As shown in FIG. 6, the input sensing layer TU may include first sensing electrodes IE1-1 to IE1-5, first signal lines SL1-1 to SL1-5 connected to the first sensing electrodes IE1-1 to IE1-5, second sensing electrodes IE2-1 to IE2-4, and second signal lines SL2-1 to SL2-4 connected to the second sensing electrodes IE2-1 to IE2-4. According to some embodiments, the input sensing layer TU may further include an optical dummy electrode arranged in a boundary area between the first sensing electrodes IE1-1 to IE1-5 and the second sensing electrodes IE2-1 to IE2-4.

The thin film encapsulation layer TFE shown in FIG. 3A includes at least one organic encapsulation layer 320 (refer to FIG. 8) and thus provides a more planarized base surface. Accordingly, even when the above elements of the input sensing layer TU are formed through successive processes, a defect rate may be reduced. The first signal lines SL1-1 to SL1-5 and the second signal lines SL2-1 to SL2-4 may be arranged in the peripheral area NDA with a reduced step difference to have a uniform thickness. Thus, for the first signal lines SL1-1 to SL1-5 and the second signal lines SL2-1 to SL2-4, stress due to the step difference of a lower layer thereof may be reduced.

The first sensing electrodes IE1-1 to IE1-5 and the second sensing electrodes IE2-1 to IE2-4 cross each other. The first sensing electrodes IE1-1 to IE1-5 may be lined up in a second direction (e.g., a direction y), and each of the first sensing electrodes IE1-1 to IE1-5 may extend in a first direction (e.g., a direction x).

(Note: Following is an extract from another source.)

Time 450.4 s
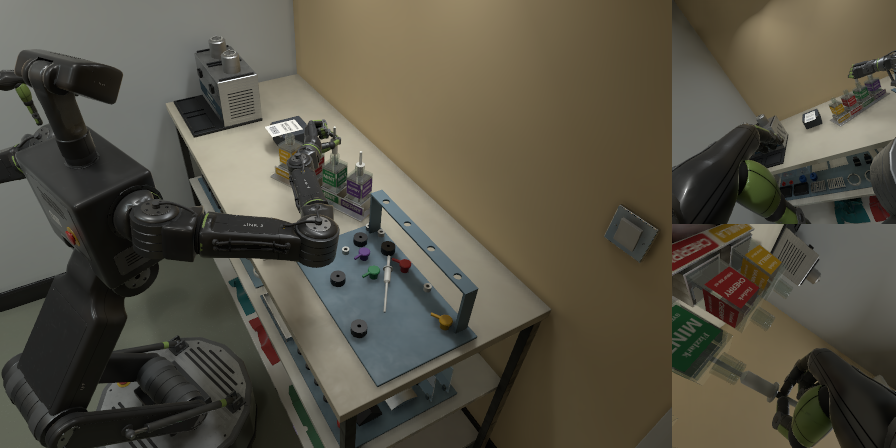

The second sensing electrodes IE2-1 to IE2-4 may be lined up in the first direction (e.g., the direction x), and each of the second sensing electrodes IE2-1 to IE2-4 may extend in the second direction (e.g., the direction y).

Each of the first sensing electrodes IE1-1 to IE1-5 includes first sensor portions SP1 and first connection portions CP1. Each of the second sensing electrodes IE2-1 to IE2-4 includes second sensor portions SP2 and second connection portions CP2. Among the first sensor portions SP1, two first sensor portions arranged at both ends of a first sensing electrode may have a size that is smaller than that of a first sensor portion arranged in the center, for example, half a size of a first sensor portion arranged in the center. Among the second sensor portions SP2, two second sensor portions arranged at both ends of a second sensing electrode may have a size that is smaller than that of a second sensor portion arranged in the center, for example, half a size of a second sensor portion arranged in the center.

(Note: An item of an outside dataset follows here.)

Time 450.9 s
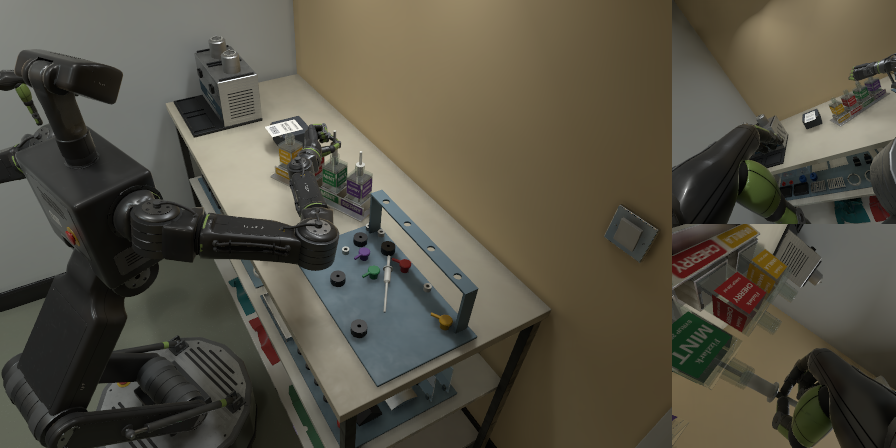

Although FIG. 6 shows the first sensing electrodes IE1-1 to IE1-5 and the second sensing electrodes IE2-1 to IE2-4 according to some embodiments, shapes thereof are not limited thereto. According to some embodiments, the first sensing electrodes IE1-1 to IE1-5 and the second sensing electrodes IE2-1 to IE2-4 may have a shape (e.g., a bar shape) in which there is no distinction between a sensor portion and a connection portion. Although the first sensor portions SP1 and the second sensor portions SP2 having a rhombus shape are shown as an example, one or more embodiments are not limited thereto, and the first sensor portions SP1 and the second sensor portions SP2 may have another polygonal shape.

Within one first sensing electrode, the first sensor portions SP1 are lined up in the first direction (e.g., the direction x), and within one second sensing electrode, the second sensor portions SP2 are lined up in the second direction (e.g., the direction y). Each of the first connection portions CP1 connects adjacent first sensor portions SP1 to each other, and each of the second connection portions CP2 connects adjacent second sensor portions SP2 to each other.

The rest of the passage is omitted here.